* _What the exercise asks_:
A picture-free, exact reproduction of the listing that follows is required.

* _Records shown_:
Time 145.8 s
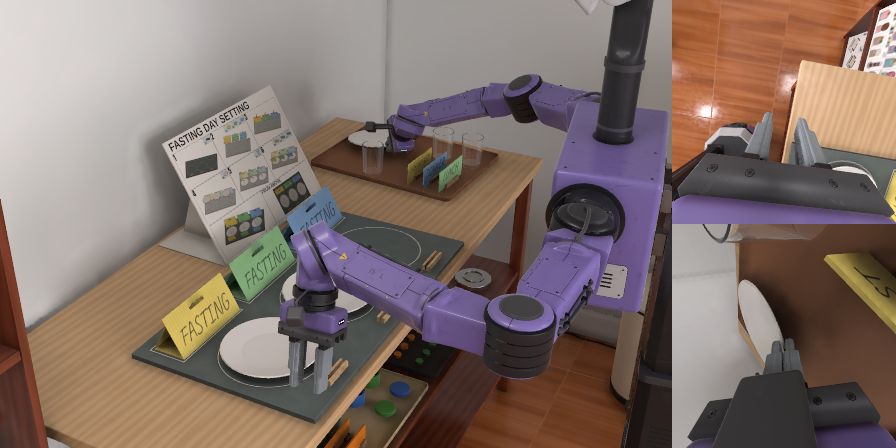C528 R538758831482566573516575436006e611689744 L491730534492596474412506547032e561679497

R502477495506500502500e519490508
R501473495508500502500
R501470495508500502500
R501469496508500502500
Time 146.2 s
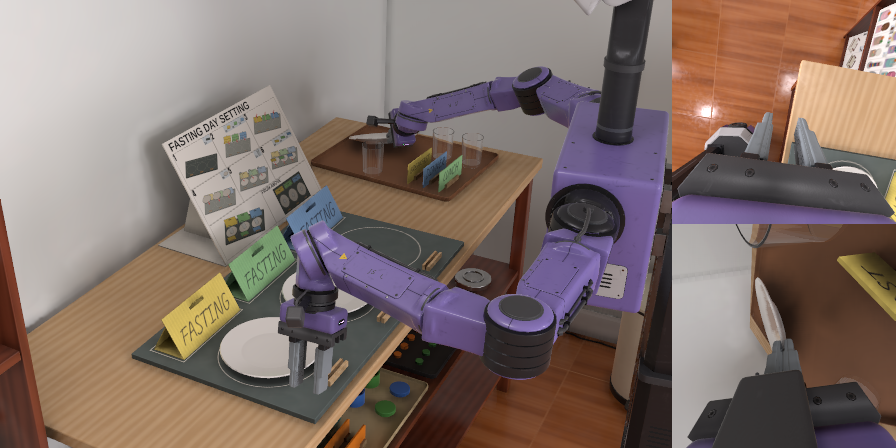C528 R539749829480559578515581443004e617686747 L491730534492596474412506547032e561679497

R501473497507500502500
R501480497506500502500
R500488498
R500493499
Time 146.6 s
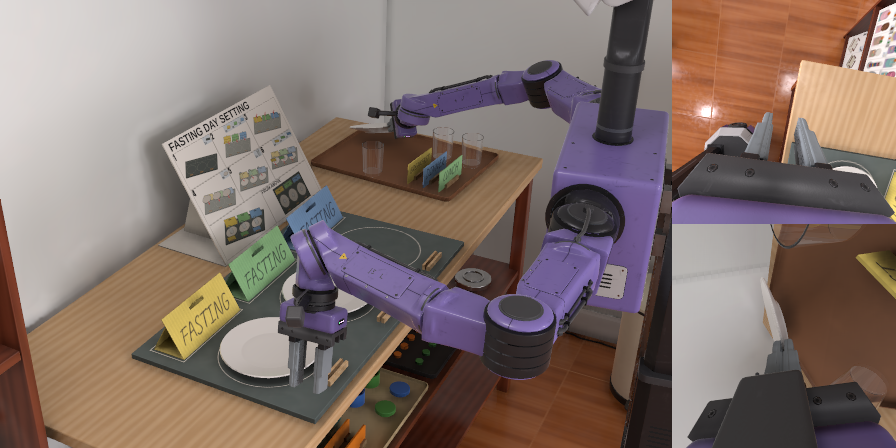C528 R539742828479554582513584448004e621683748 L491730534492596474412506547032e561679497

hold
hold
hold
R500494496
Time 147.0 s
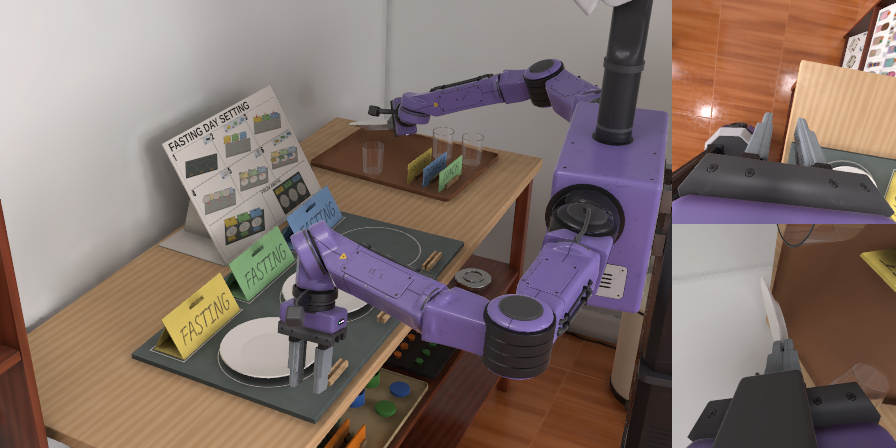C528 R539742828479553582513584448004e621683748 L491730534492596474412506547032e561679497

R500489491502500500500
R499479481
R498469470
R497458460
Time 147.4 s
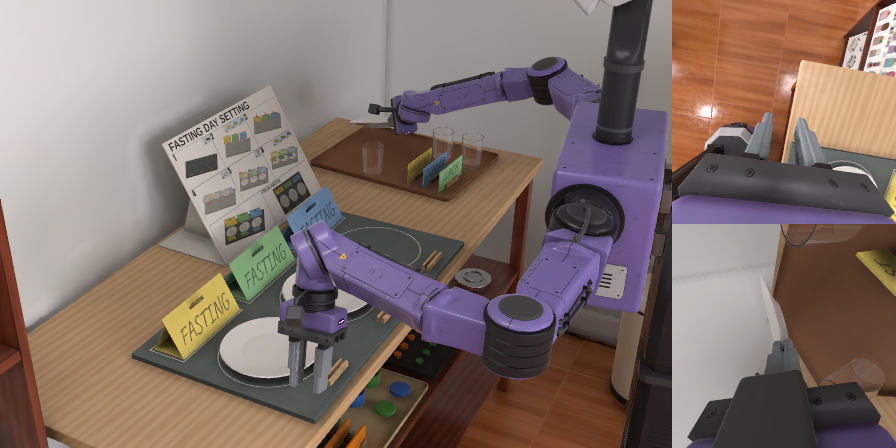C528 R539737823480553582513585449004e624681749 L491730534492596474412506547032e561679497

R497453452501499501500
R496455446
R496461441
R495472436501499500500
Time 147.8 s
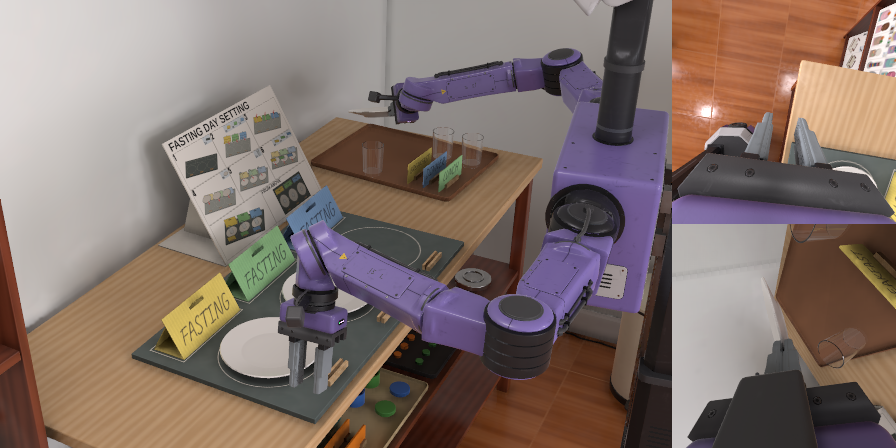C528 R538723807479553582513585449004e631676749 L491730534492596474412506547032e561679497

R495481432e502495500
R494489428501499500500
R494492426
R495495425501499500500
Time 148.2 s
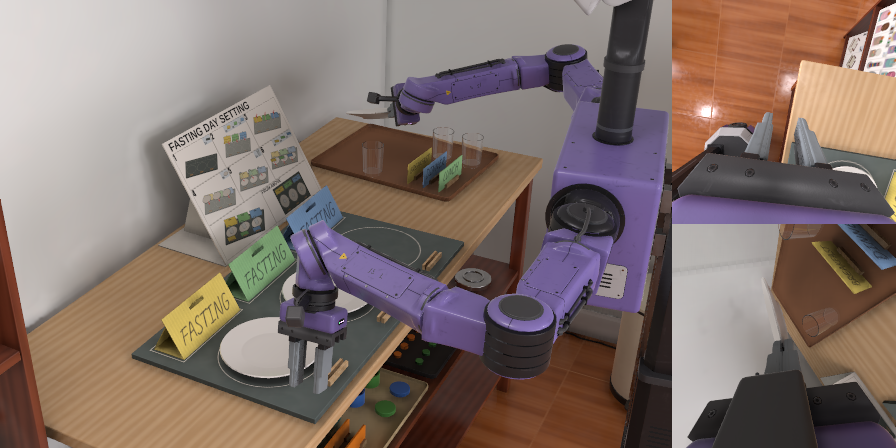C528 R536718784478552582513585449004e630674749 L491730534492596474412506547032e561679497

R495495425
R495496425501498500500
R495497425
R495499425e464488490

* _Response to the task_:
Time 145.8 s
C528 R538758831482566573516575436006e611689744 L491730534492596474412506547032e561679497

R502477495506500502500e519490508
R501473495508500502500
R501470495508500502500
R501469496508500502500
Time 146.2 s
C528 R539749829480559578515581443004e617686747 L491730534492596474412506547032e561679497

R501473497507500502500
R501480497506500502500
R500488498
R500493499
Time 146.6 s
C528 R539742828479554582513584448004e621683748 L491730534492596474412506547032e561679497

hold
hold
hold
R500494496
Time 147.0 s
C528 R539742828479553582513584448004e621683748 L491730534492596474412506547032e561679497

R500489491502500500500
R499479481
R498469470
R497458460
Time 147.4 s
C528 R539737823480553582513585449004e624681749 L491730534492596474412506547032e561679497

R497453452501499501500
R496455446
R496461441
R495472436501499500500
Time 147.8 s
C528 R538723807479553582513585449004e631676749 L491730534492596474412506547032e561679497

R495481432e502495500
R494489428501499500500
R494492426
R495495425501499500500
Time 148.2 s
C528 R536718784478552582513585449004e630674749 L491730534492596474412506547032e561679497

R495495425
R495496425501498500500
R495497425
R495499425e464488490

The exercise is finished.